What appears to be unfolding now is not only a political scandal but something on the order of an autopsy of a major corporate exponent of Southwestern wildcatter capitalism and its relationship to political power.

First on Enron's patronage of pundits and opinion leaders. I don't agree with Andrew Sullivan often. But I think he's on to something with Enron and its patronage of pundits and intellectuals. I've already said I think he's been way over the top on Paul Krugman. But on the broader issue of Enron putting a lot of money into the pockets of influential opinion leaders, that's worth looking into.

Some of the people, Bill Kristol for instance, have been pretty up-front about it. Most have been much more cagey.

The real question in my mind is how widespread this practice is. As you can tell from the Online Contribution link over on the left, TPM doesn't have this problem of interested corporations trying to stuff $50,000 checks in his pocket. But it's very hard for me to believe that Enron was the only company doing this. Who else?

Then there's another issue. We now have two apparent cases of Enron's insinuating itself into the Bush White House - this may actually be giving the White House far too much of a pass - by putting the White House's campaign consultants on its payroll.

Yesterday the New York Times reported that Enron put Ralph Reed on the payroll as a favor to Karl Rove, to help keep Reed in the Bush camp. Reed and the White House have both sorta denied the claim. But it's at least consistent with what I learned about Reed while reporting this article two years ago.

(I'll say more about Ralph Reed in a future post.)

Now it also emerges that Ed Gillespie went immediately from the Bush campaign and into the hands of Enron as its man to lobby the Bush administration. Reportedly, on the energy task force and stimulus package.

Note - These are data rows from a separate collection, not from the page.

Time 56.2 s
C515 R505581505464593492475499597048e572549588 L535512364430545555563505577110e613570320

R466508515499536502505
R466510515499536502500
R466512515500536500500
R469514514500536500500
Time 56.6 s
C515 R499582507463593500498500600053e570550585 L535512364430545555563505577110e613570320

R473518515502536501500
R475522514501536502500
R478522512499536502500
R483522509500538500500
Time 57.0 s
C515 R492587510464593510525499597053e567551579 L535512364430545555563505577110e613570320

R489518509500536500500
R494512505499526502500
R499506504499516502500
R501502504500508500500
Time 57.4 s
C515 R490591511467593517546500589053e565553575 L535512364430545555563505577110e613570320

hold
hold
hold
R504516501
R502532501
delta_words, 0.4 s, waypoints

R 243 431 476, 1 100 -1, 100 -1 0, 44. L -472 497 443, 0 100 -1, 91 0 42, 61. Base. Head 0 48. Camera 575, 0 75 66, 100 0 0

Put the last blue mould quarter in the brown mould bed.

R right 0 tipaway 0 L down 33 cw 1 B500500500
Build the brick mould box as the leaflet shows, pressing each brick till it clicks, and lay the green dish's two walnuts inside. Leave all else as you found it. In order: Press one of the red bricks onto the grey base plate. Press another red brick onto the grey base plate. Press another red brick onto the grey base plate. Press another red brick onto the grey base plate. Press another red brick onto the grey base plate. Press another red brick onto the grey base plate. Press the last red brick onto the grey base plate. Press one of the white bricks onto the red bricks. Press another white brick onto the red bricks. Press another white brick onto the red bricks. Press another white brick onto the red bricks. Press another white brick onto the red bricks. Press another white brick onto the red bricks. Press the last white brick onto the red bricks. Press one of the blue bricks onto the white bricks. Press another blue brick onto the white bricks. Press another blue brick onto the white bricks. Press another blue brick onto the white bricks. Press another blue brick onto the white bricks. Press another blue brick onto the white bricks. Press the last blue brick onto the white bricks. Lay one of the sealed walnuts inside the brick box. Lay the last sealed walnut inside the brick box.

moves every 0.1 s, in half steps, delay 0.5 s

Now, I think I know how this works.

Let's stipulate first that Enron didn't seem to have much difficulty getting its calls returned at the Bush White House or getting its views understood. The standard good government criticism of this would be that Gillespie didn't have a 'cooling off period' before lobbying his old friends. That misses the point. This sounds a lot more like Gillespie was continuing to work for the Bush White House. He just got put on Enron's payroll.